Welcome to ToI’s Hidden Gems of Israel – a TRUE insider’s travel guide, exclusive to the Times of Israel Community, recommended by ToI staff who know and love this country and have embraced the road less traveled to discover Israel’s best spots.
Our first stop: The Old City of Jerusalem – the hottest piece of spiritual real estate in the world for Muslims, Christians and Jews. We know many of you have spent time here, and maybe you’ve seen the major holy sites, and walked many of the roads along with millions of other tourists and locals — but we want to take you off the usual path – away from the crowds and behind the cool blue doors, into the secret gardens and hidden alleys of the Old City’s various communities.
When I think about hidden gems, the first place that comes to mind is Rami Nabolse’s shop in the Muslim Quarter.

Rami’s shop is on As-Saraya street — a quiet area just across from the Islamic orphanage in what was once the Palace of the Lady Tunshuq. It’s not far from the Kotel. Unlike other souvenir and antique shops, Rami’s shop is so completely off the beaten path that you have to know it exists in order to find it… or, better yet, you have to get a little lost one afternoon, and stumble upon it by surprise.
The outside of the shop is festooned with colorful paintings of Jerusalem, beads, large metal brass plates, and wicker bowls. The door is a cheerful blue – the same deep sea blue that Arabs and Jews in the Middle East and North Africa use to ward off the Evil Eye.
But walk inside, and it’s like you’re deep in the belly of a pirate ship.
Like any decent pirate ship, this one is full of silver and gold, old maps from far flung places and far off times. He also has other treasures: charms with Roman glass and moonstone, old newspapers in dozens of languages from the first half of the twentieth century , magazines from Iran and Afghanistan from the 1960s with women in bikinis and miniskirts on every page, old stamps – some rare, piles of old photos – including one special photo taken at the opening of Hebrew University where you can see Albert Einstein’s left ear, and a postcard sent to Zichron Yacov from Dallas Texas postmarked just hours before President Kennedy was shot.
If Rami’s shop is a pirate ship, I suppose that makes him a pirate. He doesn’t wear an eyepatch. Instead, he wears a jaunty beret, and a cigarette behind his ear. He collects coins — thousands of them from all over world, from across the centuries.
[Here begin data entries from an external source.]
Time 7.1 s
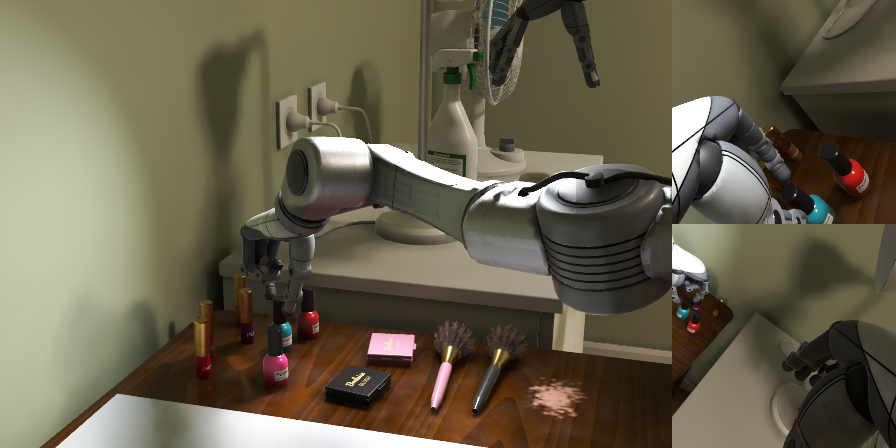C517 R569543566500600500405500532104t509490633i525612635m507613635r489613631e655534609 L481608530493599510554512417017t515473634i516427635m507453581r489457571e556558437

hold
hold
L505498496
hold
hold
He won’t sell them to you — but he will trade them for other coins as any good coin collecting pirate does.

Rami also loves the written word — not just the old newspapers and magazines that he lovingly reads. But old phone books, too. Guidebooks from the turn of the 20th century. Poetry journals written by Sufi sheikhs. And especially old letters. The letters that are lost and blown away – that have suffered mercilessly at the hands of the Israeli postal system. He’s got them all — some of the greatest love stories only half written, sometimes decades old – but available for reading. Rami is loathe to part from them although if he senses you’re a romantic at heart, he might let you have one of the letters if you agree to track down the addressee or his or her descendant.

Rami also sells antique baubles and bangles — intricate leavings from the Ottoman Empire, pink plastic beads your sister wore in the eighties, old silver bracelets engraved in Arabic and Hebrew. Syrian headbands, Lebanese earrings which he swears Fairouz herself wore. A silver medallion from an Irgun fighter felled by the British.

Rami doesn’t just trade in found objects. He also makes his own jewelry in the store – exquisite rings and necklaces and bracelets and head pieces. Some of his designs are surreal – wires and gems and beads and pieces of scrap metal melded together into a necklace. Others are classically simple. And he’s even fashioned rings to look like the Jerusalem skyline.
And a visit with Rami isn’t complete until he brews Arabic coffee fragrant with cardamom over his welders torch, sparks flying, his safety goggles perched precariously a little too low to do much good, and while he welds and the coffee steeps and Fairouz plays on his phonograph, he will tell you all about the history of an old cigarette box from the 1920s, or a Syrian bowl with rings and bells inscribed with prayers meant to protect sleeping children from nightmares.
But best of all is that through the treasures Rami has collected over the years and through his stories, you can experience a glimpse into the rich mosaic of history and life in Jerusalem and the Middle East from inside a pirate ship in an ocean of stone.
Why you can trust me: I’ve lived in Israel for more than 13 years. I used to live in the Old City – I spent an entire year living in each of the four quarters – Muslim, Christian, Armenian and Jewish – and even wrote a book about the special people I met and the surprising places I found that captured my imagination. So, I basically live and breathe hidden gems.